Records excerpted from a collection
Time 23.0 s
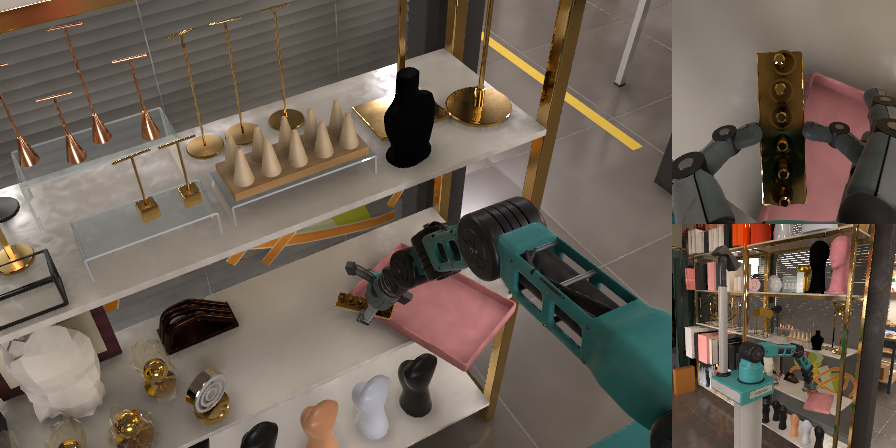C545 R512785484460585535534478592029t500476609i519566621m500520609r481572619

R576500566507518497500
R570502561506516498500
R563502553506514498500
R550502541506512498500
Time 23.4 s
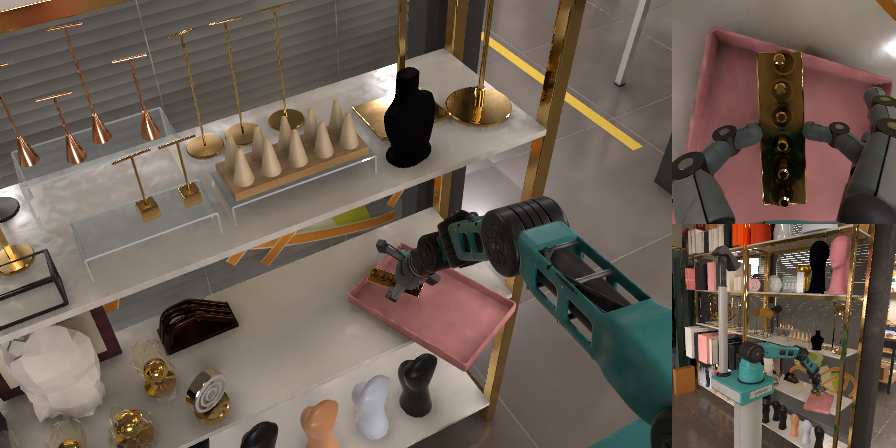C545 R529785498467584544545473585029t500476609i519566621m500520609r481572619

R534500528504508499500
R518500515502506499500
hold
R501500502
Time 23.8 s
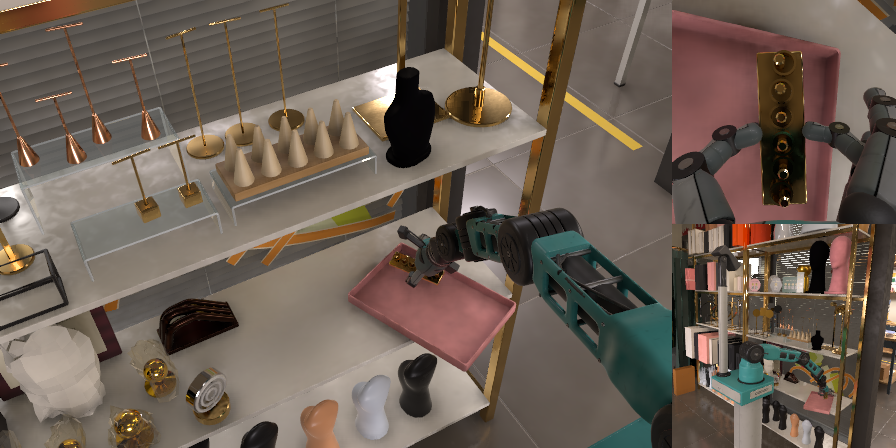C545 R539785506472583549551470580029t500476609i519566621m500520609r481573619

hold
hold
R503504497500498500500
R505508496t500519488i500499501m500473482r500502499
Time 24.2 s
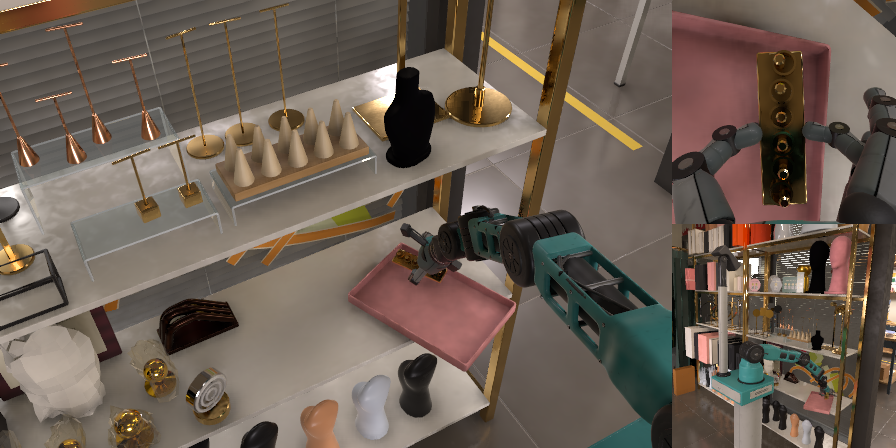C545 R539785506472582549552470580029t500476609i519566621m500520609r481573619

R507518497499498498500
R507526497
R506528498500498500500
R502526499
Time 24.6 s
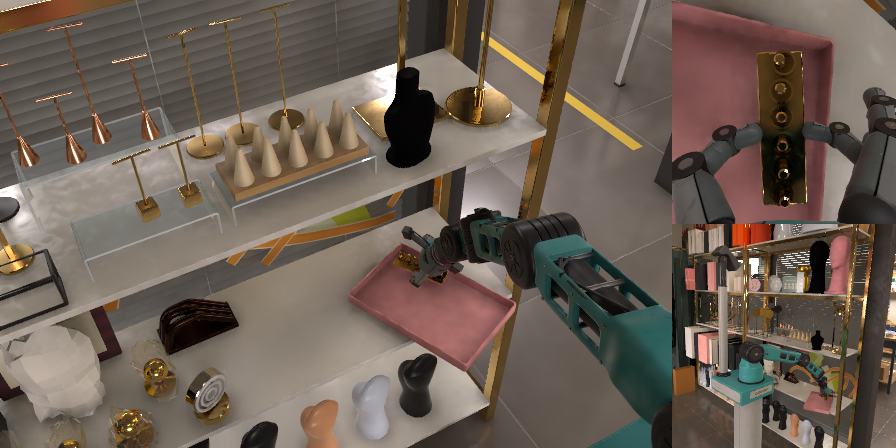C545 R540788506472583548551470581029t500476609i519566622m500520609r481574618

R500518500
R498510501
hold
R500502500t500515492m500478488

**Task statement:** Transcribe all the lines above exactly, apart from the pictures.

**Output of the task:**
Time 23.0 s
C545 R512785484460585535534478592029t500476609i519566621m500520609r481572619

R576500566507518497500
R570502561506516498500
R563502553506514498500
R550502541506512498500
Time 23.4 s
C545 R529785498467584544545473585029t500476609i519566621m500520609r481572619

R534500528504508499500
R518500515502506499500
hold
R501500502
Time 23.8 s
C545 R539785506472583549551470580029t500476609i519566621m500520609r481573619

hold
hold
R503504497500498500500
R505508496t500519488i500499501m500473482r500502499
Time 24.2 s
C545 R539785506472582549552470580029t500476609i519566621m500520609r481573619

R507518497499498498500
R507526497
R506528498500498500500
R502526499
Time 24.6 s
C545 R540788506472583548551470581029t500476609i519566622m500520609r481574618

R500518500
R498510501
hold
R500502500t500515492m500478488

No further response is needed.